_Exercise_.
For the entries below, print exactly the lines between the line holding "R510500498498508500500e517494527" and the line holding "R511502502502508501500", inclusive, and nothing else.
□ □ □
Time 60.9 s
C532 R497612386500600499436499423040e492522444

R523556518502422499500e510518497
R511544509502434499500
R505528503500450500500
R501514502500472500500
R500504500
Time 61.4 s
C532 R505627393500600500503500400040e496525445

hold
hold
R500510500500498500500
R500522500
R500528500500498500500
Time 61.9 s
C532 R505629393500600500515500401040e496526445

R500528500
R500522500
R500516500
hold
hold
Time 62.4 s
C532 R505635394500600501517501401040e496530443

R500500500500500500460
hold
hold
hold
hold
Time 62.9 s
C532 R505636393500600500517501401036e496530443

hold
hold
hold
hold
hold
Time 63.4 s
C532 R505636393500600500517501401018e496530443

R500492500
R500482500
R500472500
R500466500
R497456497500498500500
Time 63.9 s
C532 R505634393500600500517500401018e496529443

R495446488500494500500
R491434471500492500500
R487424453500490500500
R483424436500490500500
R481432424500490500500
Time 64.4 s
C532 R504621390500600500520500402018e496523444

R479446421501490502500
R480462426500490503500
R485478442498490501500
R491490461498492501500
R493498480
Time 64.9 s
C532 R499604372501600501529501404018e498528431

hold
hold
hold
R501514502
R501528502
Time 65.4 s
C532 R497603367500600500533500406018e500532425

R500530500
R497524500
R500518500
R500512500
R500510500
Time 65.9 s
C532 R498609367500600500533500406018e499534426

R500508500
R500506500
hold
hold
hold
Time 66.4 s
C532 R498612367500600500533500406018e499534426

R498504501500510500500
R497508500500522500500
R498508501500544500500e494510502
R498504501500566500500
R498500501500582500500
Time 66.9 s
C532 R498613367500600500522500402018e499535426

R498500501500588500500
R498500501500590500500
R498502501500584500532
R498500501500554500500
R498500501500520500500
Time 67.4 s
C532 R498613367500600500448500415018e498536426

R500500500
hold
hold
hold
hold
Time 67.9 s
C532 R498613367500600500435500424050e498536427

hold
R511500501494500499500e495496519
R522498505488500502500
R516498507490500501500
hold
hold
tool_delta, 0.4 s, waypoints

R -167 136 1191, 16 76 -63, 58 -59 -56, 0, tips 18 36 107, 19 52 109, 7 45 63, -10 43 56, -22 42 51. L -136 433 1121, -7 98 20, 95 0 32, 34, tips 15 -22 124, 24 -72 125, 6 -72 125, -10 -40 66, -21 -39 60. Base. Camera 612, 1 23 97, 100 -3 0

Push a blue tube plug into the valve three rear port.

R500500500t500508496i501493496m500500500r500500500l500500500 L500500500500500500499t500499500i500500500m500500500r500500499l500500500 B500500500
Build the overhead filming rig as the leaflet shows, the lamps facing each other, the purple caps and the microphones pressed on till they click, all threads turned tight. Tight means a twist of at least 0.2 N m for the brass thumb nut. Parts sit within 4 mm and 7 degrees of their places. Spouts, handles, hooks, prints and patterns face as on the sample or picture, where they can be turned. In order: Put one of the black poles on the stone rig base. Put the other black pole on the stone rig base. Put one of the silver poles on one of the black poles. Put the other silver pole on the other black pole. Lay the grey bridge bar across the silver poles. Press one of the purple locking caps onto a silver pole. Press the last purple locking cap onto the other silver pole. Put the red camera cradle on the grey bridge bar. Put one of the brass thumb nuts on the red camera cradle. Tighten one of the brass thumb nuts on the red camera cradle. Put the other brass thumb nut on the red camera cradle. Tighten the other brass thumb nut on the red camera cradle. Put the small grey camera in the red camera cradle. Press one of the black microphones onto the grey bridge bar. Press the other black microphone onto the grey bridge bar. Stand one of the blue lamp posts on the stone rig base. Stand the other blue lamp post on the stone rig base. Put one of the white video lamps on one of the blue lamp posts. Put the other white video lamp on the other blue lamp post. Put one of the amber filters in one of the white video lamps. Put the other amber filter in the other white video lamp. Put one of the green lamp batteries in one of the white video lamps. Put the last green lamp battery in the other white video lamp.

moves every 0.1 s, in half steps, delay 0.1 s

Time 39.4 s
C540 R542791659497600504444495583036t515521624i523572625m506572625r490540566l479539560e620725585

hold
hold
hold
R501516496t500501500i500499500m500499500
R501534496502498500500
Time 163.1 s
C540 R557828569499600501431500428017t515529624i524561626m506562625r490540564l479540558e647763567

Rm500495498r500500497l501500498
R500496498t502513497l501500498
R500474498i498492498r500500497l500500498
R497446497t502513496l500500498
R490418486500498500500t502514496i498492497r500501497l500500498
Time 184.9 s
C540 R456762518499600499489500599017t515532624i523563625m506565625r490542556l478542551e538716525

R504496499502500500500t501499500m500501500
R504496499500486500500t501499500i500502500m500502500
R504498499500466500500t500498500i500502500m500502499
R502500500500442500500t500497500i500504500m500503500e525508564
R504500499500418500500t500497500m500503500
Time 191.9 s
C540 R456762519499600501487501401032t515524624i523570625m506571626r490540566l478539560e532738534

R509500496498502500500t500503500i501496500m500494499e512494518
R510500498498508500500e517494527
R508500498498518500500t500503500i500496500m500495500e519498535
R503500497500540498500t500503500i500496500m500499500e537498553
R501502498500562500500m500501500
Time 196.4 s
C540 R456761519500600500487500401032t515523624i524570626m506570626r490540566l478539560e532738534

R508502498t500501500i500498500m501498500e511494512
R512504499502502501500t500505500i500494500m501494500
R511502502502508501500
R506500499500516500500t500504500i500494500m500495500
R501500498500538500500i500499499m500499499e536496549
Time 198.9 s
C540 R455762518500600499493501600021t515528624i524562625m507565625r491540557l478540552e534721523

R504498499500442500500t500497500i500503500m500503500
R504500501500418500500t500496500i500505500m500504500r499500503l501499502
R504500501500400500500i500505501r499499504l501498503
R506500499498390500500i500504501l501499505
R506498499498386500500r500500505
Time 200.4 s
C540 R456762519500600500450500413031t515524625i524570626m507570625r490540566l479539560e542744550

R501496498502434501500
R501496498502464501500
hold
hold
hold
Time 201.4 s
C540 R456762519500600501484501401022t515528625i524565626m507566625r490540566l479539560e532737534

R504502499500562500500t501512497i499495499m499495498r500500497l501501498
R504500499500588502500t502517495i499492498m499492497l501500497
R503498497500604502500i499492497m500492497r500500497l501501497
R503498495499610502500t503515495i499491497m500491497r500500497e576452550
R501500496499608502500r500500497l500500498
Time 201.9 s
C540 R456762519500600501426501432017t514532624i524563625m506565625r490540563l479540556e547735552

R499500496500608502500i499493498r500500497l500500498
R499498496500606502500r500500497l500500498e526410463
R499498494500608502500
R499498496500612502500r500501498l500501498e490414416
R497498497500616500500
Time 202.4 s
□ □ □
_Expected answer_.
R510500498498508500500e517494527
R508500498498518500500t500503500i500496500m500495500e519498535
R503500497500540498500t500503500i500496500m500499500e537498553
R501502498500562500500m500501500
Time 196.4 s
C540 R456761519500600500487500401032t515523624i524570626m506570626r490540566l478539560e532738534

R508502498t500501500i500498500m501498500e511494512
R512504499502502501500t500505500i500494500m501494500
R511502502502508501500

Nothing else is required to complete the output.